[Asia Economy Reporter Ji Yeon-jin] The U.S. stock market continues its upward trend amid expectations of an 'inflation peak-out.' Low-price buying surged mainly in technology stocks, which had sharply fallen due to concerns over stagflation (a phenomenon where inflation and economic recession occur simultaneously), causing the Nasdaq index to rise sharply. On the 27th (local time), the Nasdaq index jumped 3.33% compared to the previous day, while the Standard & Poor's (S&P) 500 index and the Dow Jones index recorded gains of 2.47% and 1.76%, respectively.


The Personal Consumption Expenditures (PCE) price index released by the U.S. Department of Commerce rose 6.3% year-on-year and 0.2% month-on-month. This figure is lower than the 6.6% year-on-year increase in March, which was the largest rise in 40 years. The inflation indicator referenced by the U.S. central bank, the Federal Reserve (Fed), showed a slowdown in its rate of increase for the first time in a year and a half since November 2020.


[Good Morning Stock Market] "US Inflation Has Peaked"... Will KOSPI Continue Its Rebound on Peak-Out Expectations? View original image


◆ Sangyoung Seo, Kiwoom Securities Researcher = Last weekend, the U.S. stock market started higher as expectations for an 'inflation peak-out' rose following the PCE price index announcement. Additionally, reports emerged that Tesla (+7.33%) had entered an attractive buying zone following Nvidia (+5.38%), leading to gains centered on technology stocks that had experienced significant declines, resulting in a strong surge in the Nasdaq.


The U.S. stock market's strength amid rising expectations of an inflation 'peak-out' is expected to have a positive impact on the Korean stock market. Furthermore, reports released on Friday, following Nvidia on Thursday, indicated that Tesla and Roku had also entered attractive buying zones, which is favorable. This is because buying sentiment increases during declines caused by overselling, a recent market theme. Supported by positive foreign demand due to inflation peak-out expectations and stability in the won-dollar exchange rate, the Korean stock market is expected to start with an increase of around 0.7% and maintain a solid trend.

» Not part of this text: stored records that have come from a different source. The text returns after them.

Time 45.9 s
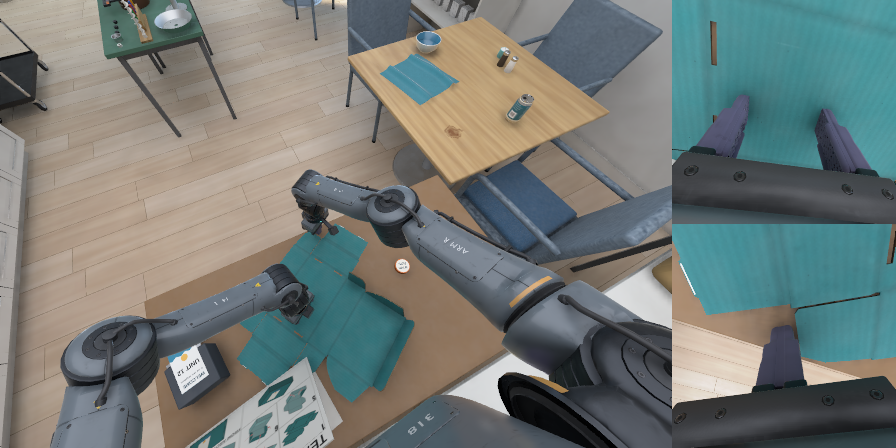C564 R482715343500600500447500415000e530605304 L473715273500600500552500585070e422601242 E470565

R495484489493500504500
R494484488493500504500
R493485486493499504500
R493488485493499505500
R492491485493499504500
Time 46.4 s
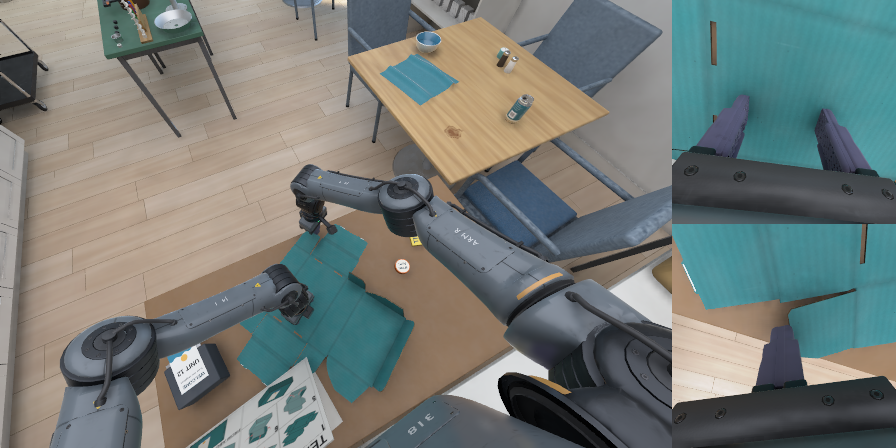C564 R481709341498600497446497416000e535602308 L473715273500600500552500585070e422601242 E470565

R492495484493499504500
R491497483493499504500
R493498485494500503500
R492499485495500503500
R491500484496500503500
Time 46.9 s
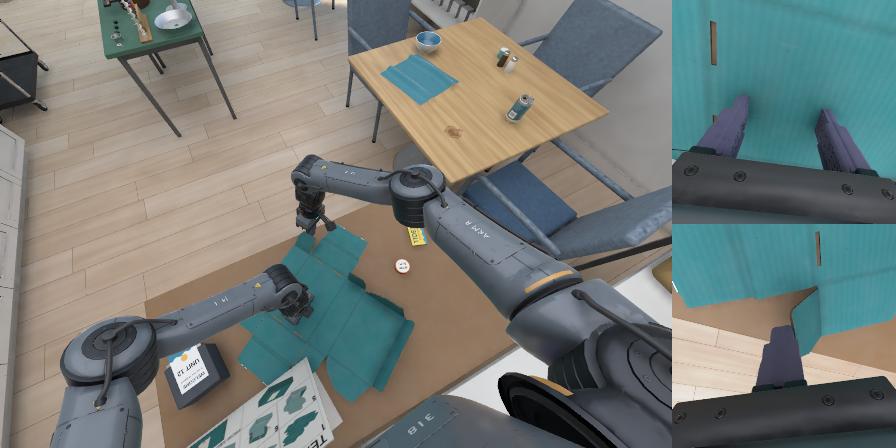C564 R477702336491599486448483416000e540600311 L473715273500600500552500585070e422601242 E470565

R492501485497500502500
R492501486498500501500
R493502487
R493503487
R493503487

◆ Jiyoung Han, Kiwoom Securities Researcher = This week, the KOSPI is expected to continue its rebound influenced by major economic indicators such as Korea's May exports, the U.S. May ISM Manufacturing PMI and employment data, remarks from key Federal Reserve officials including those from St. Louis, and whether inflation concerns ease. The expected KOSPI range this week is between 2580 and 2720.


Considering the recent process of confirming the bottom with higher lows and the rebound in the stock market, pessimism surrounding major stock markets such as Korea and the U.S. appears to have peaked. However, the subsequent trend reversal in the stock market depends on whether inflation levels significantly decrease by the end of the year. A key event influencing the short-term direction of the domestic stock market this week is Korea's May exports, which are expected to increase by 19.5% year-on-year. If major economic indicators such as the U.S. May ISM Manufacturing Purchasing Managers' Index (PMI) show better-than-expected performance, it is anticipated to alleviate concerns about economic and earnings recessions that have been central to market anxiety, thereby improving overall risk asset preference in the stock market.


[Good Morning Stock Market] "US Inflation Has Peaked"... Will KOSPI Continue Its Rebound on Peak-Out Expectations? View original image


◆ Sanghyun Park, Hi Investment & Securities Researcher = The value of the U.S. dollar declined for the second consecutive week. Some of the pressures supporting dollar strength weakened, and although the April PCE price index met market expectations, the slowdown in the month-on-month increase strengthened the inflation peak theory, contributing to the dollar's weakness. Above all, the downward stabilization of U.S. Treasury yields had a significant impact on the dollar's weakening trend. Due to the dollar's weakness, the euro also rebounded sharply for two consecutive weeks. The won-dollar exchange rate also declined for two consecutive weeks. The unexpectedly strengthened hawkish voices and additional rate hikes expected at the Bank of Korea's Monetary Policy Committee meeting in May contributed to the won's strength. Additionally, the rebound in global stock markets and the weakening of safe-haven asset sentiment also helped strengthen the won.



The upcoming release of the U.S. May ISM Manufacturing Index and employment data this week will once again serve as indicators to assess the U.S. economy, specifically recession risks and inflation pressures, which will likely determine whether the dollar continues to decline. Considering only current market consensus, there is a higher probability that the dollar will weaken further or remain stable rather than rebound. The partial easing of the Shanghai lockdown scheduled for June 1 is also a noteworthy event. If the Shanghai lockdown is eased, expectations for an economic rebound due to the full-scale implementation of China's economic stimulus measures will revive, exerting upward pressure on the yuan. Although won strength sentiment has revived after a long time, variables such as oil price instability still remain as factors limiting the downside.


This content was produced with the assistance of AI translation services.